Time to set your stop watches for 2 hours and 9 minutes, Denzel returns as the high level government assassin, and this time he is pissed. Well a more controlled type of pissed I suppose. When one of his colleagues and best friends from the agency is found dead in a hotel room, Denzel Washington as Robert McCall makes it his personal mission to find the ones behind her murder. Only to discover that it is one of his own who had ordered the hit.
After really enjoying the first Equalizer movie, I was pumped when I first saw the trailer for the sequel, and had put it on my movies to go see list for this summer. In the opening scene on the train, after just a few minutes of dialogue followed by a calculated ass whooping by McCall, I could tell that the Equalizer 2 would be very much like the first movie. Considering how much I loved the first one, that was anything but a bad thing. In the first film, the Equalizer worked as a hardware store employee by day, assassin by night. But he would kill only the ones who caused him or others any distress, like a guardian angel more than a killer.
He’s like a superhero but with no powers or even fancy tech like Batman or Ironman. He relies on the skills that the CIA has taught him, and from experience. In fight scenes he uses anything around him as a weapon, especially if outnumbered which is always. In the Equalizer 2, McCall hung his Home Depot apron and is now a driver for Lift.
I like the part where he confronts those guys in the apartment that dumped a drugged college girl in his car.

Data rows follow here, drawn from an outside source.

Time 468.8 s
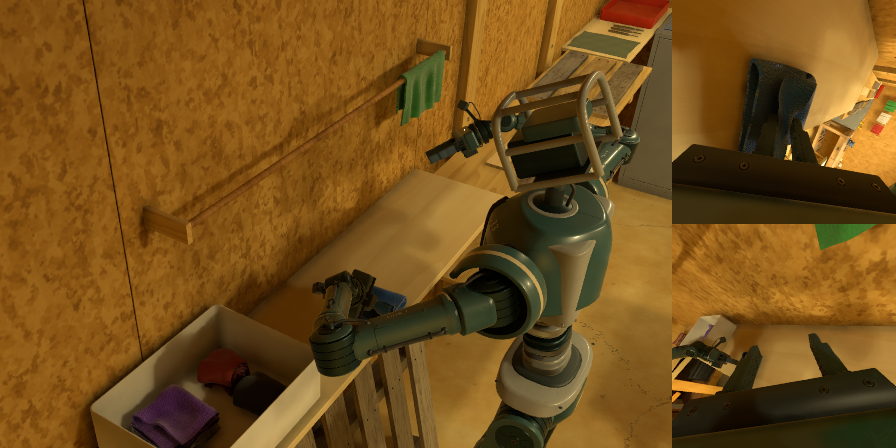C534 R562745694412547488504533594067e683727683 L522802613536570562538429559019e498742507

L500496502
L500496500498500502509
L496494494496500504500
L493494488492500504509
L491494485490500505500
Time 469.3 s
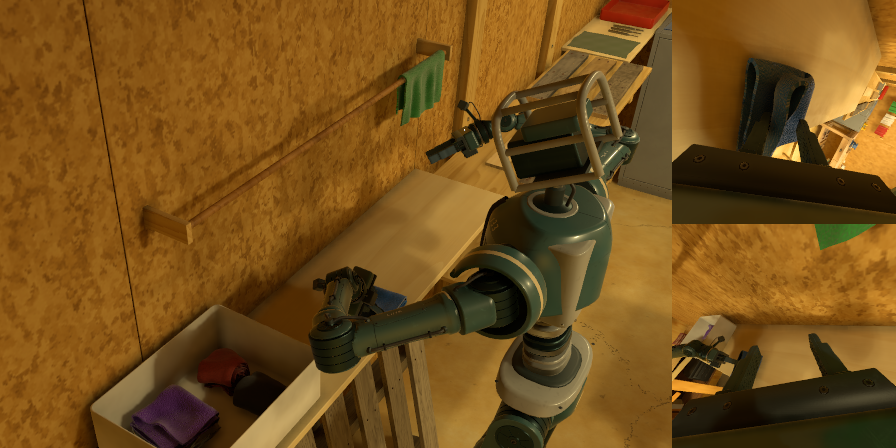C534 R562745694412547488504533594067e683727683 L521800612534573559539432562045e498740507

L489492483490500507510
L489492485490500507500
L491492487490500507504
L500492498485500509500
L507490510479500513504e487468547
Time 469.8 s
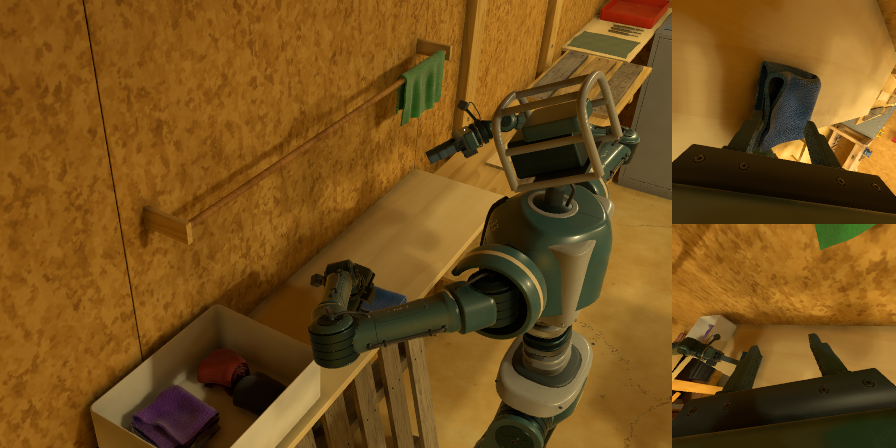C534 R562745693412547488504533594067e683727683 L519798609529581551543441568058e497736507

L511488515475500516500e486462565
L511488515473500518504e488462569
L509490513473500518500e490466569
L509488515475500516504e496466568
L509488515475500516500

He calmly tries to reason with them before acting, but when the one guy invites him inside and then locks the door, McCall sets that stop watch of his and does what he does best. After thoroughly teaching those boys a lesson in respect, McCall tells the one guy still standing “you better give me a five-star review”. All before breaking his fingers and going back to his Lift car to find a five-star review pop up on the nav screen.

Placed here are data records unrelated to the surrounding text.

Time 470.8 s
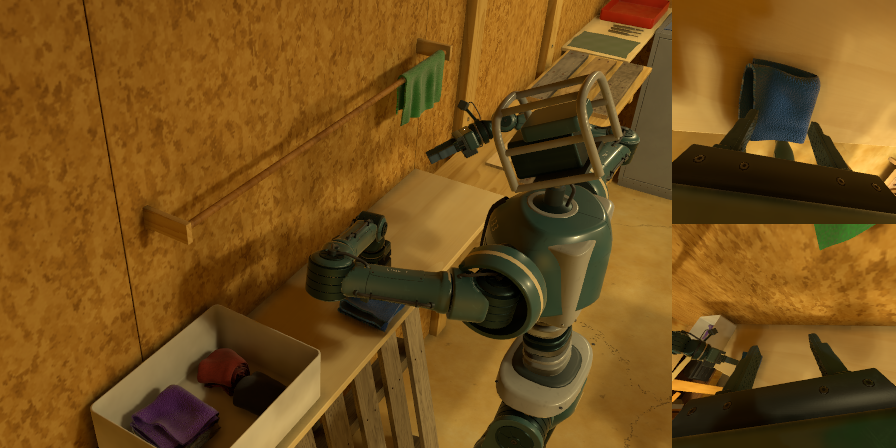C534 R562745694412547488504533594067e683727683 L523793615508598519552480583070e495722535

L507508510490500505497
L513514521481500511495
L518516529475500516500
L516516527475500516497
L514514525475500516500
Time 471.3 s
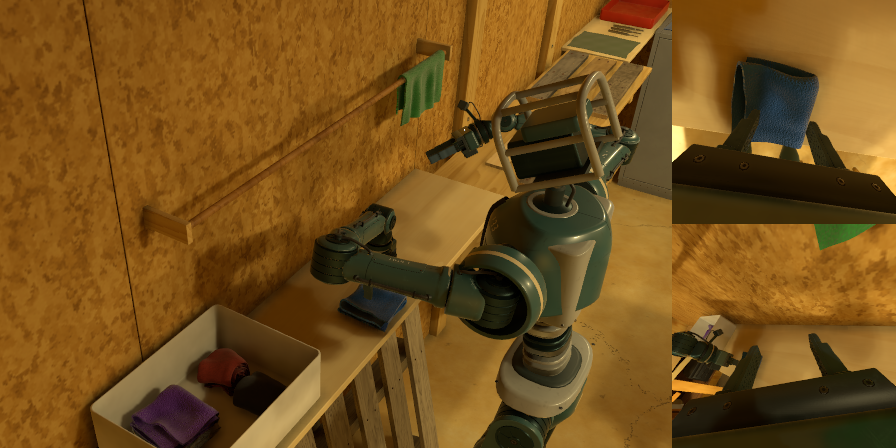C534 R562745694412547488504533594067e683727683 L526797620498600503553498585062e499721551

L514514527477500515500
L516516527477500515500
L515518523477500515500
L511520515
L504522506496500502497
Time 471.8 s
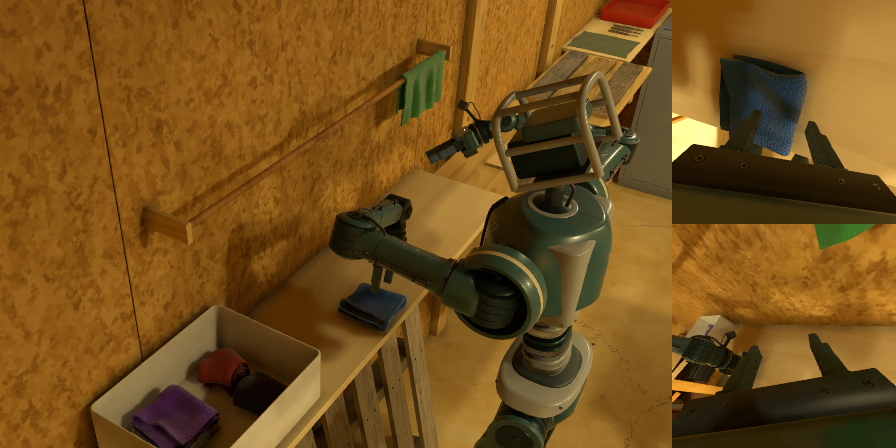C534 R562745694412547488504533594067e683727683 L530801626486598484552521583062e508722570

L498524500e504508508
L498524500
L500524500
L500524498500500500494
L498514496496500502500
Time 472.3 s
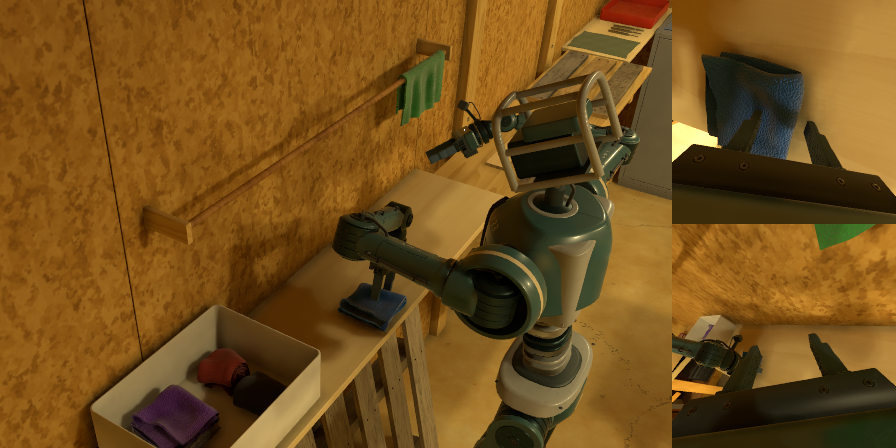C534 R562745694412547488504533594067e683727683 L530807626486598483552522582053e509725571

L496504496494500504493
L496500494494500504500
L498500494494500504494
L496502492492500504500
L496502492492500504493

In the film, McCall befriends a young aspiring artist/wannabe gang-banger named Miles, of whom he ties to teach him not to get involved with the wrong crowd. The relationship with them has a definite father and son dynamic. The father teaching the son life lessons while the son disregards most of them and takes it as McCall telling him what to do. It’s a struggle that most families have, and even though not family, McCall and Miles sure behave like it at times.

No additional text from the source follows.